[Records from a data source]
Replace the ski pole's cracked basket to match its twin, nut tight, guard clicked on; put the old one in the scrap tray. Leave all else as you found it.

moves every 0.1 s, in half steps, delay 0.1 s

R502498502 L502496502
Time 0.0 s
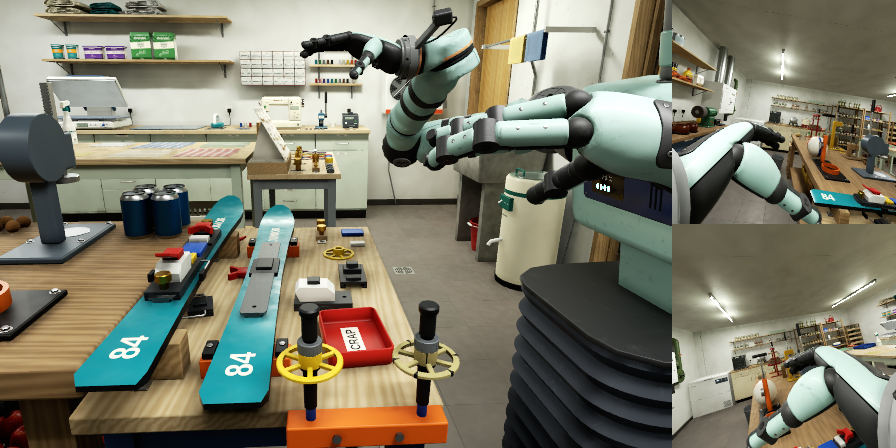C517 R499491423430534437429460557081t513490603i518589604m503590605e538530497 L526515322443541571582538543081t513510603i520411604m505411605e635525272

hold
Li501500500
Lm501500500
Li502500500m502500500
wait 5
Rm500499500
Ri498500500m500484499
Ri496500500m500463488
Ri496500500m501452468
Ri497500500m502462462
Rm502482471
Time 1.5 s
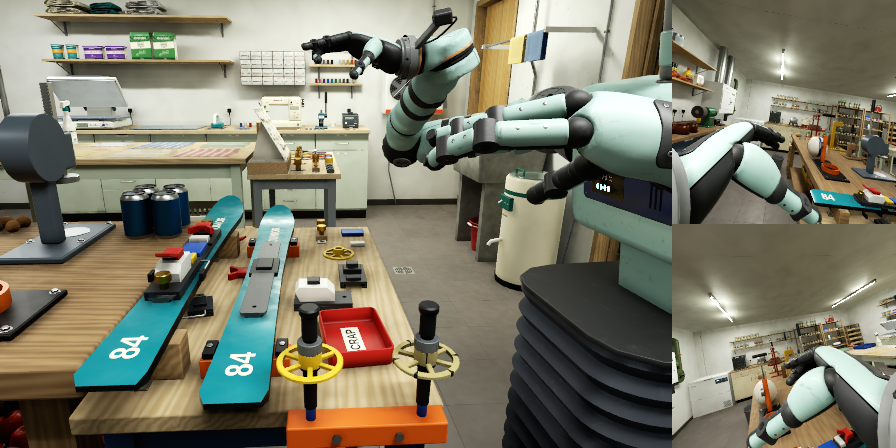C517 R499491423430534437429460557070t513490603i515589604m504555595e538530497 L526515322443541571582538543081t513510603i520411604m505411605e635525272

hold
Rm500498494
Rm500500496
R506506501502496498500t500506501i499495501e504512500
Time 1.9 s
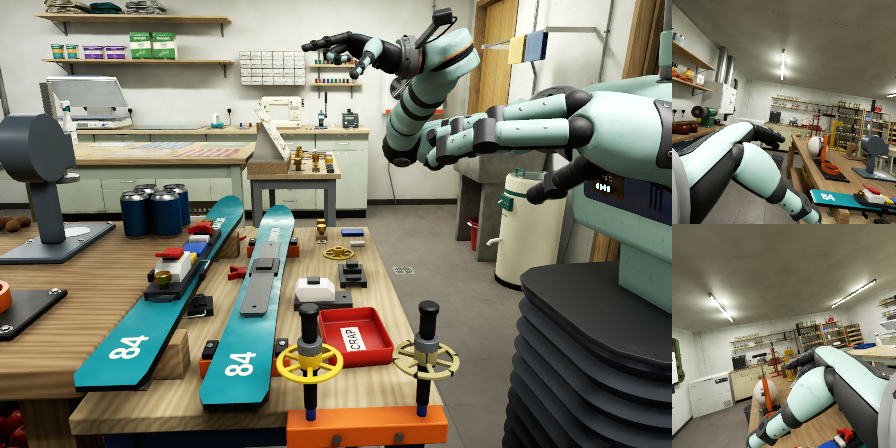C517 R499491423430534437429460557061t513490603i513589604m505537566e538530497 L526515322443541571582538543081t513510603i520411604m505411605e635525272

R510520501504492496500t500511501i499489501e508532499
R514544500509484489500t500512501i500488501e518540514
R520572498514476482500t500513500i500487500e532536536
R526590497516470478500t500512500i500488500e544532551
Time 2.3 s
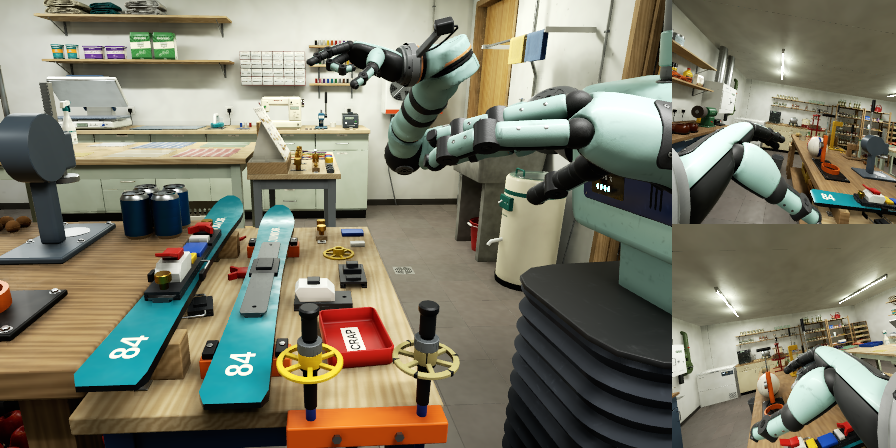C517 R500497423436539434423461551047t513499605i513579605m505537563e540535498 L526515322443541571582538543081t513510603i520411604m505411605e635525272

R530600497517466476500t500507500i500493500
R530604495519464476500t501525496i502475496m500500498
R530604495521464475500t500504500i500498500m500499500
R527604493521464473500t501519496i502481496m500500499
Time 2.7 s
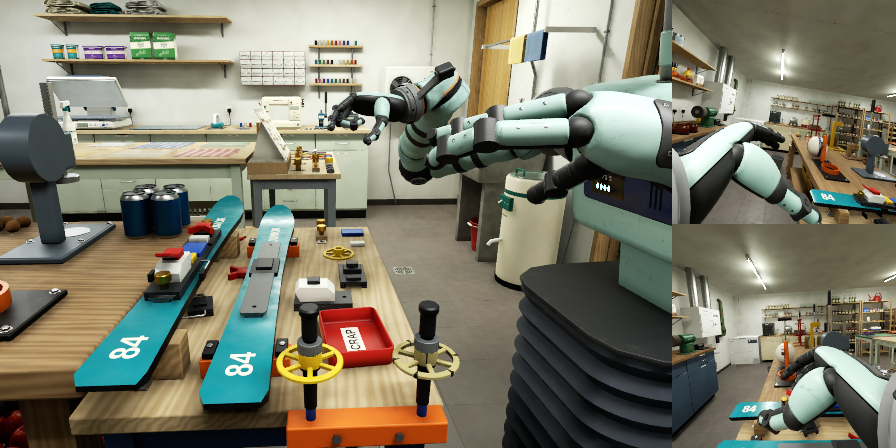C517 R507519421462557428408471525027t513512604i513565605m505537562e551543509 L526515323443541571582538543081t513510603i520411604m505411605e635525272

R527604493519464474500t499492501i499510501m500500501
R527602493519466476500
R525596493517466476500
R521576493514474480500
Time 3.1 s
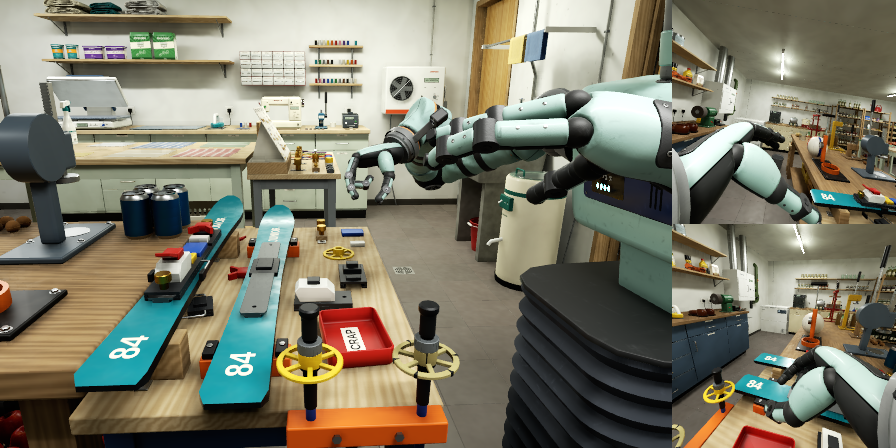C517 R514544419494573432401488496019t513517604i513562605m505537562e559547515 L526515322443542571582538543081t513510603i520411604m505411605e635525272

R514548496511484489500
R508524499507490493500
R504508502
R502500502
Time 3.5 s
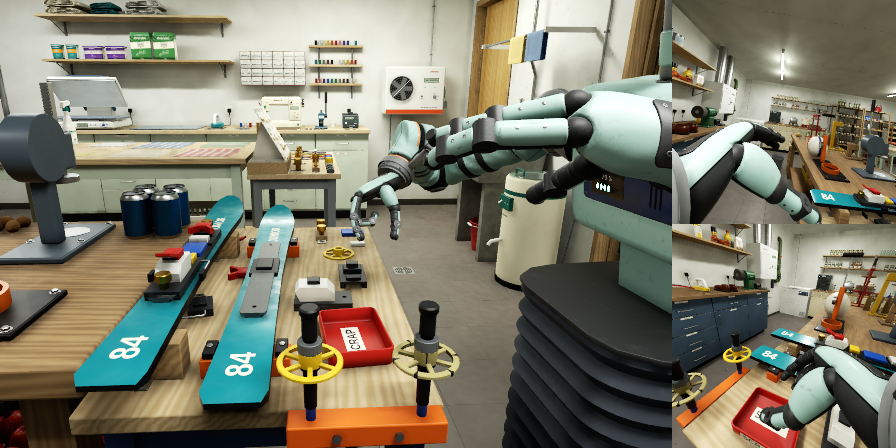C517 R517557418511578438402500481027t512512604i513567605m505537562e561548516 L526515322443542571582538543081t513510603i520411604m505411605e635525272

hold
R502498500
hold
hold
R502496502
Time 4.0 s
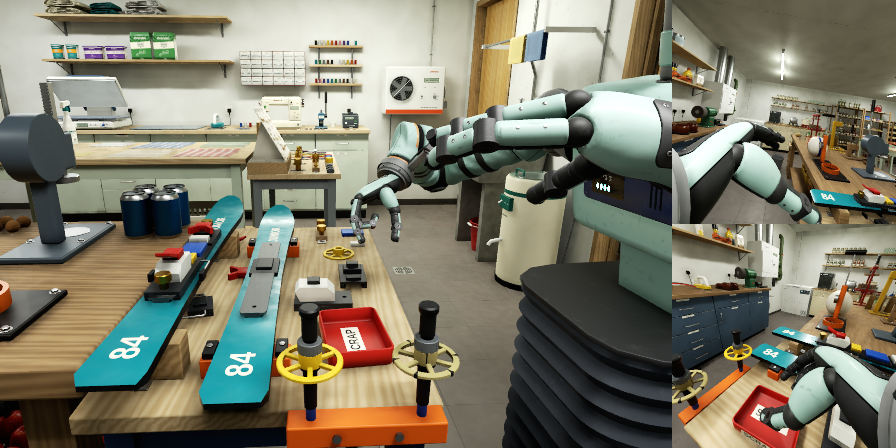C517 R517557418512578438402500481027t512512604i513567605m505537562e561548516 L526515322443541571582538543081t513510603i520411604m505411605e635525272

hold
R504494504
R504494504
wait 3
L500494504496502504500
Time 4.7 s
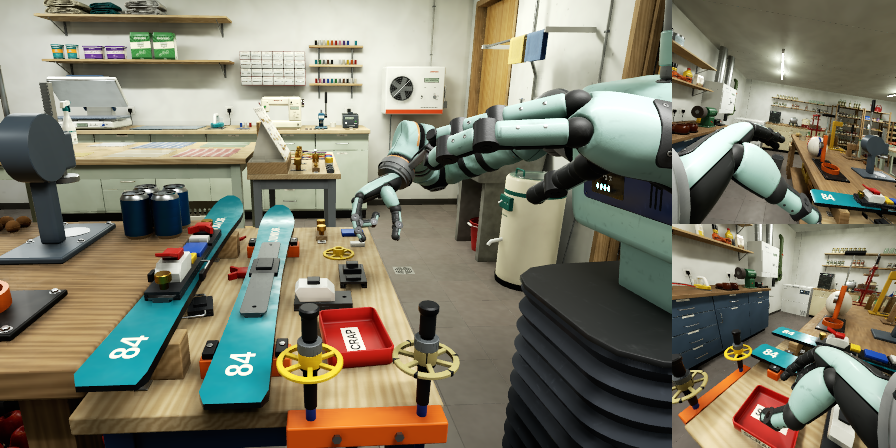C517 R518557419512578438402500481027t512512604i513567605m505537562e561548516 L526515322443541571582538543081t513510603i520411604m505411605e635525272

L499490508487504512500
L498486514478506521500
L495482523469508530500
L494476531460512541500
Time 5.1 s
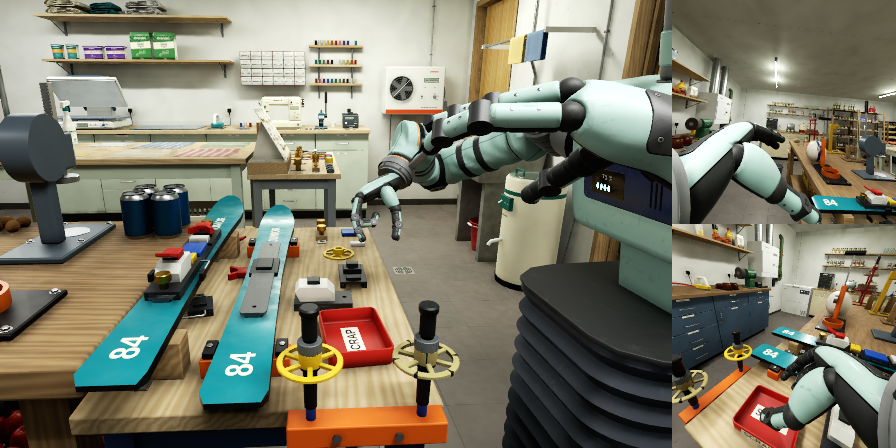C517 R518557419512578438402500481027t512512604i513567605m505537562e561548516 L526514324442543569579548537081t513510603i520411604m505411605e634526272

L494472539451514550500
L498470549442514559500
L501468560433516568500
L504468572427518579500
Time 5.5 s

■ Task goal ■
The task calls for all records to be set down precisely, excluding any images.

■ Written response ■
Replace the ski pole's cracked basket to match its twin, nut tight, guard clicked on; put the old one in the scrap tray. Leave all else as you found it.

moves every 0.1 s, in half steps, delay 0.1 s

R502498502 L502496502
Time 0.0 s
C517 R499491423430534437429460557081t513490603i518589604m503590605e538530497 L526515322443541571582538543081t513510603i520411604m505411605e635525272

hold
Li501500500
Lm501500500
Li502500500m502500500
wait 5
Rm500499500
Ri498500500m500484499
Ri496500500m500463488
Ri496500500m501452468
Ri497500500m502462462
Rm502482471
Time 1.5 s
C517 R499491423430534437429460557070t513490603i515589604m504555595e538530497 L526515322443541571582538543081t513510603i520411604m505411605e635525272

hold
Rm500498494
Rm500500496
R506506501502496498500t500506501i499495501e504512500
Time 1.9 s
C517 R499491423430534437429460557061t513490603i513589604m505537566e538530497 L526515322443541571582538543081t513510603i520411604m505411605e635525272

R510520501504492496500t500511501i499489501e508532499
R514544500509484489500t500512501i500488501e518540514
R520572498514476482500t500513500i500487500e532536536
R526590497516470478500t500512500i500488500e544532551
Time 2.3 s
C517 R500497423436539434423461551047t513499605i513579605m505537563e540535498 L526515322443541571582538543081t513510603i520411604m505411605e635525272

R530600497517466476500t500507500i500493500
R530604495519464476500t501525496i502475496m500500498
R530604495521464475500t500504500i500498500m500499500
R527604493521464473500t501519496i502481496m500500499
Time 2.7 s
C517 R507519421462557428408471525027t513512604i513565605m505537562e551543509 L526515323443541571582538543081t513510603i520411604m505411605e635525272

R527604493519464474500t499492501i499510501m500500501
R527602493519466476500
R525596493517466476500
R521576493514474480500
Time 3.1 s
C517 R514544419494573432401488496019t513517604i513562605m505537562e559547515 L526515322443542571582538543081t513510603i520411604m505411605e635525272

R514548496511484489500
R508524499507490493500
R504508502
R502500502
Time 3.5 s
C517 R517557418511578438402500481027t512512604i513567605m505537562e561548516 L526515322443542571582538543081t513510603i520411604m505411605e635525272

hold
R502498500
hold
hold
R502496502
Time 4.0 s
C517 R517557418512578438402500481027t512512604i513567605m505537562e561548516 L526515322443541571582538543081t513510603i520411604m505411605e635525272

hold
R504494504
R504494504
wait 3
L500494504496502504500
Time 4.7 s
C517 R518557419512578438402500481027t512512604i513567605m505537562e561548516 L526515322443541571582538543081t513510603i520411604m505411605e635525272

L499490508487504512500
L498486514478506521500
L495482523469508530500
L494476531460512541500
Time 5.1 s
C517 R518557419512578438402500481027t512512604i513567605m505537562e561548516 L526514324442543569579548537081t513510603i520411604m505411605e634526272

L494472539451514550500
L498470549442514559500
L501468560433516568500
L504468572427518579500
Time 5.5 s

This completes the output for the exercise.